In an embodiment, a doping concentration of the first N-type GaN layer is in a range of 1.0×10¹⁹ per cubic centimeter (cm⁻³) to 1×10²⁰ cm⁻³, and a thickness of the first N-type GaN layer is in a range of 1 μm to 2 μm. A doping concentration of the second N-type GaN layer is in a range of 1.0×10¹⁵ cm⁻³ to 2×10¹⁶ cm⁻³, and a thickness of the second N-type GaN layer is in a range of 3 μm to 5 μm. A doping concentration of the P-type GaN layer is in a range of 1.0×10¹⁷ cm⁻³ to 1×10¹⁸ cm⁻³, and a thickness of the P-type GaN layer is in a range of 200 nanometers (nm) to 350 nm.

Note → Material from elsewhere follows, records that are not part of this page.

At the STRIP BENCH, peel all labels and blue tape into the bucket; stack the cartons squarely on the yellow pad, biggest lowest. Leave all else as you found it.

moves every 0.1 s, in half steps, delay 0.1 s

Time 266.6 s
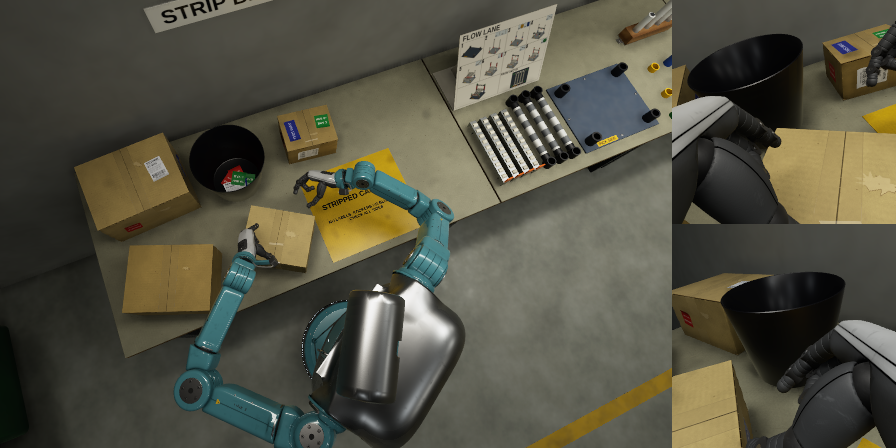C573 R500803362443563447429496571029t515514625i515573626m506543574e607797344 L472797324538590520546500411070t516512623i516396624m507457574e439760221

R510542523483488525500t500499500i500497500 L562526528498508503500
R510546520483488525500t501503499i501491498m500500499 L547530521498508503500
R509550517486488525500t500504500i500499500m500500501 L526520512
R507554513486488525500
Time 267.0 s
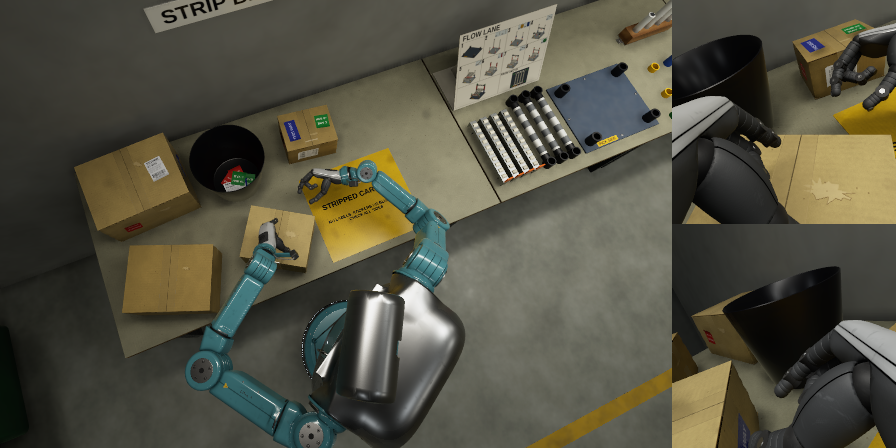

A doping concentration of the third N-type GaN layer is in a range of 1.0×10¹⁹ cm⁻³ to 1×10²⁰ cm⁻³, and a thickness of the third N-type GaN layer is in a range of 200 nm to 300 nm.

In an embodiment, a doping type of each NiO modulation layer is P-type, a doping concentration of each NiO modulation layer is in a range of 1.0×10¹⁵ cm⁻³ to 1×10¹⁸ cm⁻³, and a thickness of each NiO modulation layer is in a range of 100 nm to 200 nm.

The preparation method of the MOSFET device based on NiO gate modulation is provided by the disclosure, including the following steps:

• • S1: acquiring the substrate layer, the first N-type GaN layer, the second N-type GaN layer, the P-type GaN layer, and the third N-type GaN layer disposed sequentially from bottom to top;
  • S2: etching both ends of the third N-type GaN layer to form the gate stepped parts extending from the both ends of the upper surface of the third N-type GaN layer to the interior of the second N-type GaN layer;
  • S3: preparing the gate structures on the upper surface of the third N-type GaN layer, side walls and the bottoms of the gate stepped parts;
  • S4: etching the upper surface of the third N-type GaN layer to form the source recess extending from the upper surface of the third N-type GaN layer to the lower surface of the third N-type GaN layer;
  • S5: preparing the source electrode in the source recess; and preparing drain electrodes on the upper surface of the first N-type GaN layer on both sides of the second N-type GaN layer, in which the drain electrodes are spaced from the second N-type GaN layer; and
  • S6: preparing NiO modulation layers on the bottoms of the gate stepped parts, a side surface of the second N-type GaN layer and the upper surface of the first N-type GaN layer.

In an embodiment, the step S6 includes:

• • sputtering, by using a magnetron sputtering process, P-type NiO with a thickness in a range of 100 nm to 200 nm on the bottoms of the gate stepped parts, the side surface of the second N-type GaN layer and the upper surface of the first N-type GaN layer to obtain the NiO modulation layers, in which a target material of the magnetron sputtering process is NiO and working gases of the magnetron sputtering process are oxygen (O₂) and argon (A_r).

Compared with technologies in related art, the disclosure has the following beneficial effects.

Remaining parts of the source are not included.